Пехти пахнет зелёной гнилью сырого дерева, покрытого плесенью, умирающего. Пытаюсь задержать дыхание.
Он бормочет что-то на древнерийарском, поднимая здоровую руку, а вместе с ней и мою, чтобы стереть с подбородка рвоту.
Отвращение цепляет меня рыболовным крючком, переплетаясь с чем-то худшим, скрытым глубже. Я помню одну из самых жестоких и хитроумных шуток Котолин. Тогда мы обе были девчонками – это случилось немногим позже того, как мою мать забрали, – и Котолин пригласила меня в игру. Моё сердце забилось чаще от её приглашения, жаждая даже маловероятной возможности дружбы.
Котолин велела мне спрятаться где-нибудь в лесу, а она будет меня искать.

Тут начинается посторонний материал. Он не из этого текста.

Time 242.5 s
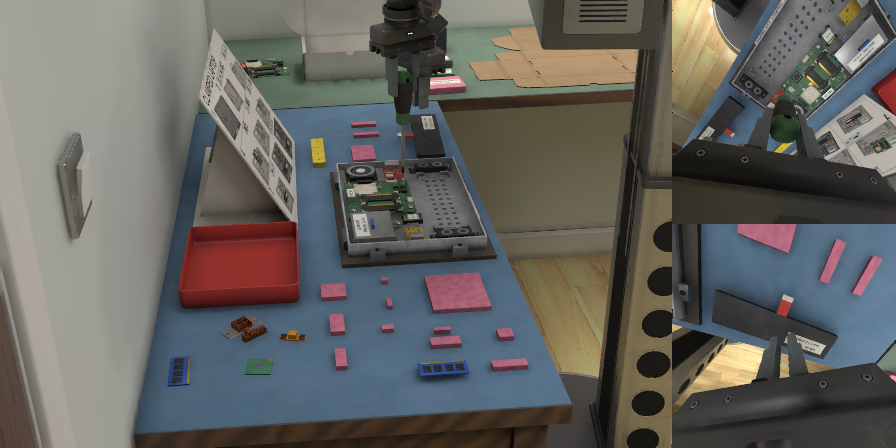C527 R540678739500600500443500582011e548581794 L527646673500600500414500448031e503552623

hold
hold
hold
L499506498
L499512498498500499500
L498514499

Я улеглась в зарослях папоротника, выкопала в грязи небольшую ямку для подбородка. Я всё ждала и ждала, пока клочья неба, видневшиеся между ветвями терновника и качающимися ветвями ивы, не стали тёмно-синими. Холод сумерек окутал меня вторым плащом, и вдруг тени деревьев стали похожи на разинутые пасти, а терновник, обнимавший меня, из колыбели превратился в клетку. Я выбежала из своего укрытия, и шипы цеплялись за мою одежду. Плача и спотыкаясь, я бросилась в Кехси.